Now, on Jan. 12, 1919, we see a mighty “Soviet” movement not only in parts of the former tsarist empire, for example, in Latvia, Poland and the Ukraine, but also in West-European countries, in neutral countries (Switzerland, Holland and Norway) and in countries which have suffered from the war (Austria and Germany). The revolution in Germany…clearly shows how history has formulated the question in relation to Germany: “Soviet power” or the bourgeois parliament, no matter under what signboard (such as “National” or “Constituent” Assembly) it may appear….

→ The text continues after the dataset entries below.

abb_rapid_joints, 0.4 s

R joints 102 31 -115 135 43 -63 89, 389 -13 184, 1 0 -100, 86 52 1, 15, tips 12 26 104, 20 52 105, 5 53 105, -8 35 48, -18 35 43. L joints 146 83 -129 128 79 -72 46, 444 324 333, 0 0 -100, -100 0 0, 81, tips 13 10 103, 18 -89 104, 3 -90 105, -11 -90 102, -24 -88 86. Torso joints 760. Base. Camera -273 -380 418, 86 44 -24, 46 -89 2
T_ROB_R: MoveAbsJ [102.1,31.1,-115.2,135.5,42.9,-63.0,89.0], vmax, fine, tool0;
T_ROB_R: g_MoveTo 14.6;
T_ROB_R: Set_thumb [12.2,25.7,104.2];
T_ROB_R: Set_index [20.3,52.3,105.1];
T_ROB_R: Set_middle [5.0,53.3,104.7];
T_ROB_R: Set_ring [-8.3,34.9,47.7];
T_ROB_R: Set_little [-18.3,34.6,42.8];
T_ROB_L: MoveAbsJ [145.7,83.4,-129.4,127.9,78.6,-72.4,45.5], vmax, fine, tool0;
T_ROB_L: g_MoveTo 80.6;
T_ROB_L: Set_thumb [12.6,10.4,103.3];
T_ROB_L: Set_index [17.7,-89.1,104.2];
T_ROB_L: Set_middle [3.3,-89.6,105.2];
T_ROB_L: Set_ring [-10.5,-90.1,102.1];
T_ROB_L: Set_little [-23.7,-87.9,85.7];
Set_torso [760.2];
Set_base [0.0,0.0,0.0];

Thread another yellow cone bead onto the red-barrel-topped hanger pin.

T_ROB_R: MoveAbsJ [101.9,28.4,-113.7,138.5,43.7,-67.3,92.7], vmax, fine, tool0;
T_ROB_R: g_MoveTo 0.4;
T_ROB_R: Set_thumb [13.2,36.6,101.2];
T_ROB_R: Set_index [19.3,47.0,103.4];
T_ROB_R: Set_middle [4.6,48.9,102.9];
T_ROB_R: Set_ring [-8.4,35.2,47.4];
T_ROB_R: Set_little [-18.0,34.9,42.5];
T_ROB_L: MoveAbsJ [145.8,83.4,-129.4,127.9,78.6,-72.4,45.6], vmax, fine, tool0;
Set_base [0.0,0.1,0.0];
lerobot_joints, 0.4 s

“Soviet power” is the second historical step, or stage, in the development of the proletarian dictatorship. The first step was the Paris Commune. The brilliant analysis of its nature and significance given by Marx in his The Civil War in France showed that the Commune had created a new type of state, a proletarian state. Every state, including the most democratic republic, is nothing but a machine for the suppression of one class by another. The proletarian state is a machine for the suppression of the bourgeoisie by the proletariat. Such suppression is necessary because of the furious, desperate resistance put up by the landowners and capitalists, by the entire bourgeoisie and all their hangers-on, by all the exploiters, who stop at nothing when their overthrow, when the expropriation of the expropriators, begins.

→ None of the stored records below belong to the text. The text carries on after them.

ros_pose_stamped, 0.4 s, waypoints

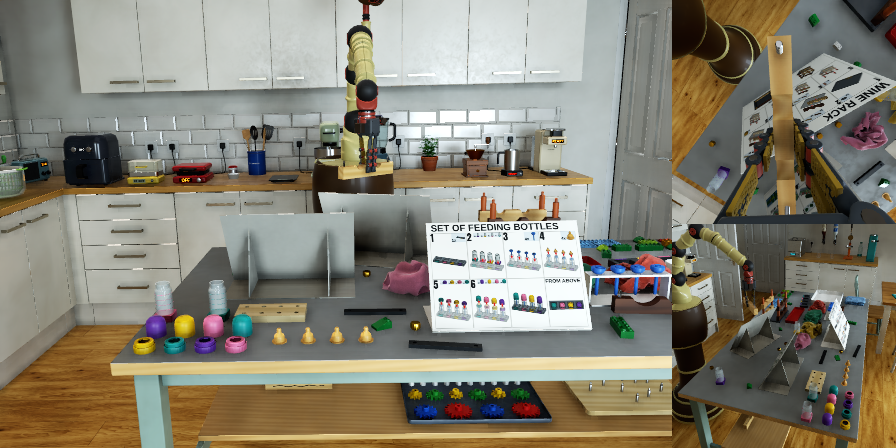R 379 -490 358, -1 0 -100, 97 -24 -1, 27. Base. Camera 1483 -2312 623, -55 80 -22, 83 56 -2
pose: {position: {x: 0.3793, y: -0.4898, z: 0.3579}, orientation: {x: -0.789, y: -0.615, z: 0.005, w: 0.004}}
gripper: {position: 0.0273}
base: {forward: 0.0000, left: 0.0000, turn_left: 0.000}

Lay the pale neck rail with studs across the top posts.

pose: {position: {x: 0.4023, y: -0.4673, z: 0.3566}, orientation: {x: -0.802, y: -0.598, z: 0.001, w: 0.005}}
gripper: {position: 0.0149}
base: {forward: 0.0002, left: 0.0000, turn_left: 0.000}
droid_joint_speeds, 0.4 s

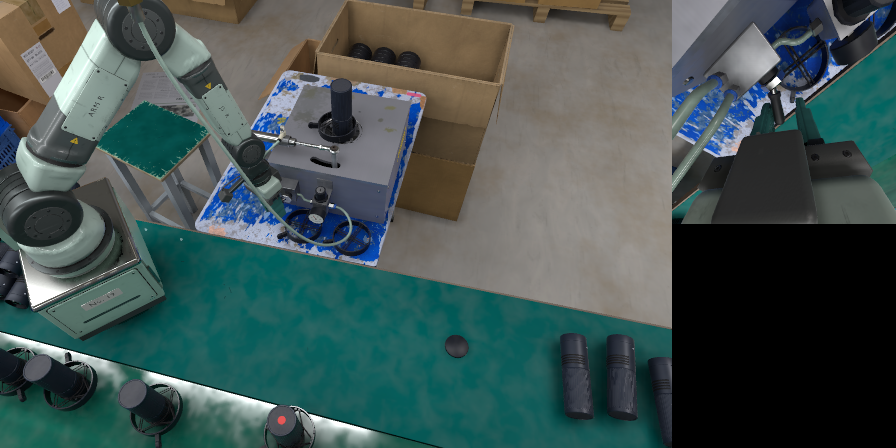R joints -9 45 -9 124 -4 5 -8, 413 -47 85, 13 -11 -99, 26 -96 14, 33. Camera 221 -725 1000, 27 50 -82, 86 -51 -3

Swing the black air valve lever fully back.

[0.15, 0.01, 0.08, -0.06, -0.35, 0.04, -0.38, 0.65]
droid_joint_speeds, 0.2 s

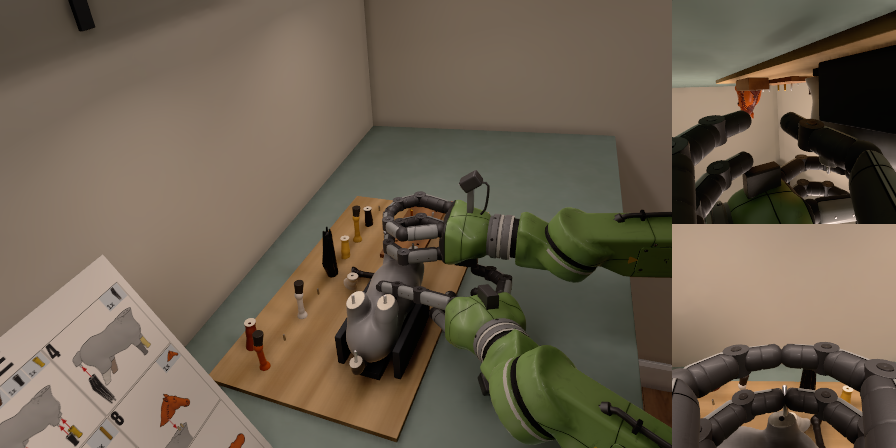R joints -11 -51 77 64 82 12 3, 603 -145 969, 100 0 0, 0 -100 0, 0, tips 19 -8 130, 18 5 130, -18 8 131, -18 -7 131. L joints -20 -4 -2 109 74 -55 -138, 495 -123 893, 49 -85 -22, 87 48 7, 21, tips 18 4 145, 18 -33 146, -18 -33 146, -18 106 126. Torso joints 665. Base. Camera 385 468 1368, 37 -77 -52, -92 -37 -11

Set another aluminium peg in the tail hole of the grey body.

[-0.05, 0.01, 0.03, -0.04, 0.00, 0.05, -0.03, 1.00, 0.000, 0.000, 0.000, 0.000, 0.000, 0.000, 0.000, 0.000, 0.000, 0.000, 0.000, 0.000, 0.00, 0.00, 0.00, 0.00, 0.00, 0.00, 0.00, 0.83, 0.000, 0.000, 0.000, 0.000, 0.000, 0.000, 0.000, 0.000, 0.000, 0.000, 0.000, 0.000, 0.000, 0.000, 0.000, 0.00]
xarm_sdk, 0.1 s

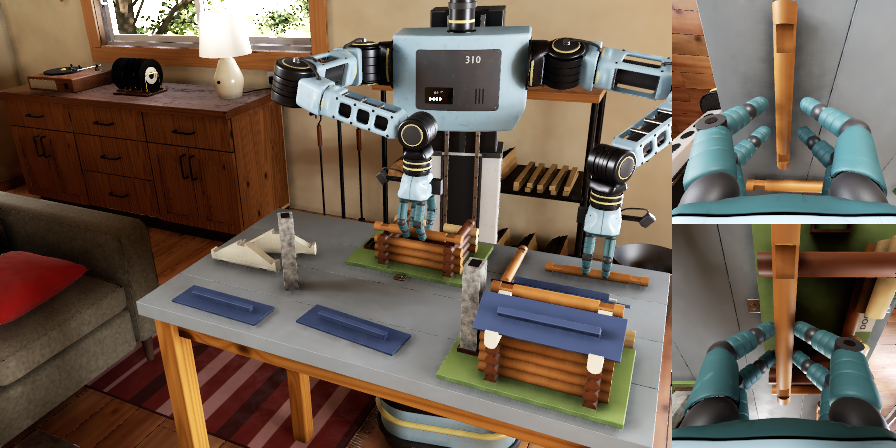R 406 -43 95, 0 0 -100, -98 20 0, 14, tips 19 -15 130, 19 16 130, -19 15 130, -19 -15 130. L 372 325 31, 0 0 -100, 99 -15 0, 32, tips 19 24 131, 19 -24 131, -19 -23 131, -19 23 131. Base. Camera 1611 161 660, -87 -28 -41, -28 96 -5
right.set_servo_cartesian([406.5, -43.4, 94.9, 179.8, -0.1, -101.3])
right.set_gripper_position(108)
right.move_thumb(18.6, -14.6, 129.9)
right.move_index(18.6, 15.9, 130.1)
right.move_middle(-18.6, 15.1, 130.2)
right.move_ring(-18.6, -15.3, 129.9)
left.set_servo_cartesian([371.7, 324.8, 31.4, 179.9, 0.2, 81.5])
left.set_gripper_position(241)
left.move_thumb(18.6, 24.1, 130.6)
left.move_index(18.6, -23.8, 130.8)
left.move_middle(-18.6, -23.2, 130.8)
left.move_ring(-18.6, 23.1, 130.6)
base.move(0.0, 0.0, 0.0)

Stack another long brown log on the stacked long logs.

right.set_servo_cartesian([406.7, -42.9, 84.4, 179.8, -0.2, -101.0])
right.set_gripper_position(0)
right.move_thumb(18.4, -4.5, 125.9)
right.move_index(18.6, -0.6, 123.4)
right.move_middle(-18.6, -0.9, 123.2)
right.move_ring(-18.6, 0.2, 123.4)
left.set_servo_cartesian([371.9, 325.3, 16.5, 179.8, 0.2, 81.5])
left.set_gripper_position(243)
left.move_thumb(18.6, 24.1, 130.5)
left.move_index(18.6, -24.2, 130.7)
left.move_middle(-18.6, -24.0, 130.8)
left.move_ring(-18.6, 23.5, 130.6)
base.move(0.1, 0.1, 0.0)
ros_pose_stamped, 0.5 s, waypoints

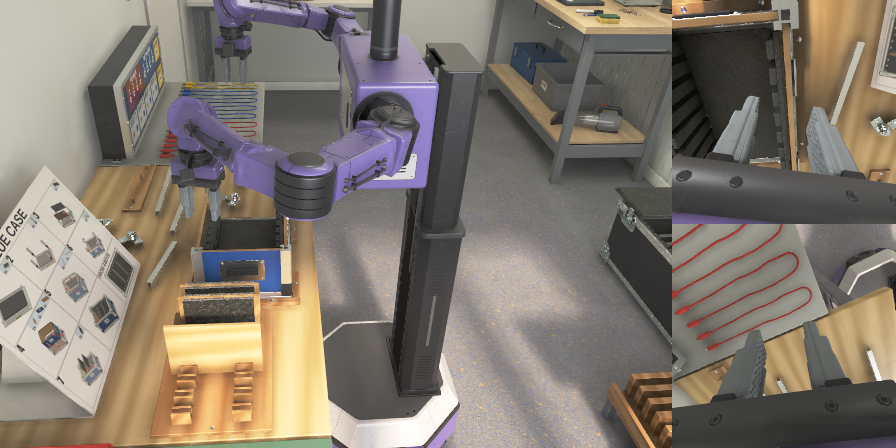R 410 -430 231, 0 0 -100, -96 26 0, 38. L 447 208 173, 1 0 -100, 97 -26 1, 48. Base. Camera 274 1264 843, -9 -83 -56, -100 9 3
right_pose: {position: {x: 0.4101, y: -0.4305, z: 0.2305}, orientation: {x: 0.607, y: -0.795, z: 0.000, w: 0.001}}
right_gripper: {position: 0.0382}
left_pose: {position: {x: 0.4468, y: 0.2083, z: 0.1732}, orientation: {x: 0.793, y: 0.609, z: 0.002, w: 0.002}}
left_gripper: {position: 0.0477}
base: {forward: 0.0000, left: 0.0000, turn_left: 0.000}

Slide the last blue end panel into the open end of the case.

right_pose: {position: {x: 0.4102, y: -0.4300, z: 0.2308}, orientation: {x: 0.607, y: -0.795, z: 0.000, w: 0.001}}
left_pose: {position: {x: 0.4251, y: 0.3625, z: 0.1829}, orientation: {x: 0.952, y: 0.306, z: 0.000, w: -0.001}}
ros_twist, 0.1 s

The bourgeois parliament, even the most democratic in the most democratic republic, in which the property and rule of the capitalists are preserved, is a machine for the suppression of the working millions by small groups of exploiters. The socialists, the fighters for the emancipation of the working people from exploitation, had to utilise the bourgeois parliaments as a platform, as a base, for propaganda, agitation, and organisation as long as our struggle was confined to the framework of the bourgeois system: Now that world history has brought up the question of destroying the whole of that system, of overthrowing and suppressing the exploiters, of passing from capitalism to socialism, it would be a shameful betrayal of the proletariat, deserting to its class enemy, the bourgeoisie, and being a traitor and a renegade to confine oneself to bourgeois parliamentarism, to bourgeois democracy, to present it as “democracy” in general, to obscure its bourgeois character, to forget that as long as capitalist property exists universal suffrage is an instrument of the bourgeois state.
 


1In the first days of November 1918, while war still raged across Europe, German workers and soldiers rose in revolt, forming revolutionary councils across the country. Their uprising toppled the German Empire on November 9 and brought Germany’s participation in the war to an abrupt end two days later, thereby halting the first world interimperialist slaughter. The overthrow of the regime of Wilhelm II, German kaiser and king of Prussia, coming a little more than a year after that of the Russian tsar, opened the second front in the struggle against the international imperialist system. It helped lessen the imperialists’s attempts to isolate the Russian workers’ and peasants’ republic established under Bolshevik leadership in November 1917. Together with the Russian example, the German experience convinced millions of workers of the need for a new, Communist International.

2The Spartacus League had originated as a revolutionary current in the Social Democratic Party of Germany (SPD), initiating and spearheading opposition to the SPD majority leadership’s open support in August 1914 to German imperialist war policy. When the workers overthrew the kaiser on Nov. 9, 1918, the main social-democratic currents formed a provisional government. The Spartacists advocated replacing this government with one resting on the mass-based councils of workers and soldiers formed during the uprising.